Induction of an Epithelial Integrin αvβ6 in Human Cytomegalovirus-Infected Endothelial Cells Leads to Activation of Transforming Growth Factor-β1 and Increased Collagen Production

Department of Cell and Tissue Biology, University of California-San Francisco, 513 Parnassus Avenue, San Francisco, CA 94143-0640, USA.
American Journal Of Pathology (Impact Factor: 4.59). 05/2008; 172(4):1127-40. DOI: 10.2353/ajpath.2008.070448
Source: PubMed


Human cytomegalovirus (CMV) infection is a major cause of morbidity in immunosuppressed individuals, and congenital CMV infection is a leading cause of birth defects in newborns. Infection with pathogenic viral strains alters cell-cell and cell-matrix interactions, affecting extracellular matrix remodeling and endothelial cell migration. The multifunctional cytokine transforming growth factor (TGF)-beta1 regulates cell proliferation, differentiation, and extracellular matrix remodeling.
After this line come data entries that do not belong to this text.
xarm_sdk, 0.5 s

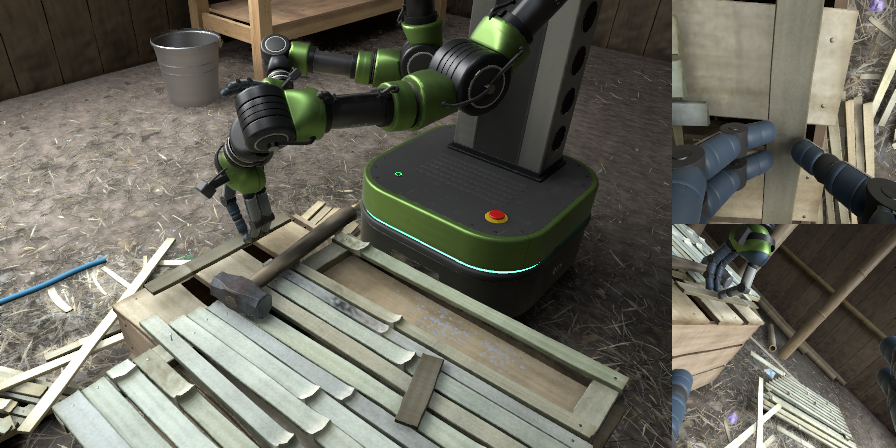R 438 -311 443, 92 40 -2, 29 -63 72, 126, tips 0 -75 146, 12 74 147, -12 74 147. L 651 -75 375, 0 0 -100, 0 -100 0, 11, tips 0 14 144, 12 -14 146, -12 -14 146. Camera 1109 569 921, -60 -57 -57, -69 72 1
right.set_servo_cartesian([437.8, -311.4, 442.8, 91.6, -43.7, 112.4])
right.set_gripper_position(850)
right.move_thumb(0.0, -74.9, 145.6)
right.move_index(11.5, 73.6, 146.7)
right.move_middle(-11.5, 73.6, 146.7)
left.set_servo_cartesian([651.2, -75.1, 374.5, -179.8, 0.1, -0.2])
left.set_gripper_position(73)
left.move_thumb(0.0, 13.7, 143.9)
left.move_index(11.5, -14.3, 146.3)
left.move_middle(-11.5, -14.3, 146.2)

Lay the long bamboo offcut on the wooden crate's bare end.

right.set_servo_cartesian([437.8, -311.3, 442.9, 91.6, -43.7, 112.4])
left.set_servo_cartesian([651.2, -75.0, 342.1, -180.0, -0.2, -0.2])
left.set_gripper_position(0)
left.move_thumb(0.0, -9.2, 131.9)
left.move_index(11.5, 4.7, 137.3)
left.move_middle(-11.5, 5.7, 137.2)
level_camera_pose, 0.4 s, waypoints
Secreted as a latent protein complex, TGF-beta1 requires activation before binding to receptors that phosphorylate intracellular effectors. TGF-beta1 is activated by integrin alphavbeta6, which is strongly induced in the epithelium by injury and inflammation but has not previously been found in endothelial cells. Here, we report that CMV infection induces integrin alphavbeta6 expression in endothelial cells, leading to activation of TGF-beta1, signaling through its receptor ALK5, and phosphorylation of its intracellular effector Smad3. Infection of endothelial cells was also found to stimulate collagen synthesis through a mechanism dependent on both TGF-beta1 and integrin alphavbeta6. Immunohistochemical analysis showed integrin alphavbeta6 up-regulation in capillaries proximal to foci of CMV infection in lungs, salivary glands, uterine decidua, and injured chorionic villi of the placenta, demonstrating both its induction in endothelium and up-regulation in epithelium in vivo. Our results suggest that activation of TGF-beta1 by integrin alphavbeta6 contributes to pathological changes and may impair endothelial cell functions in tissues that are chronically infected with CMV.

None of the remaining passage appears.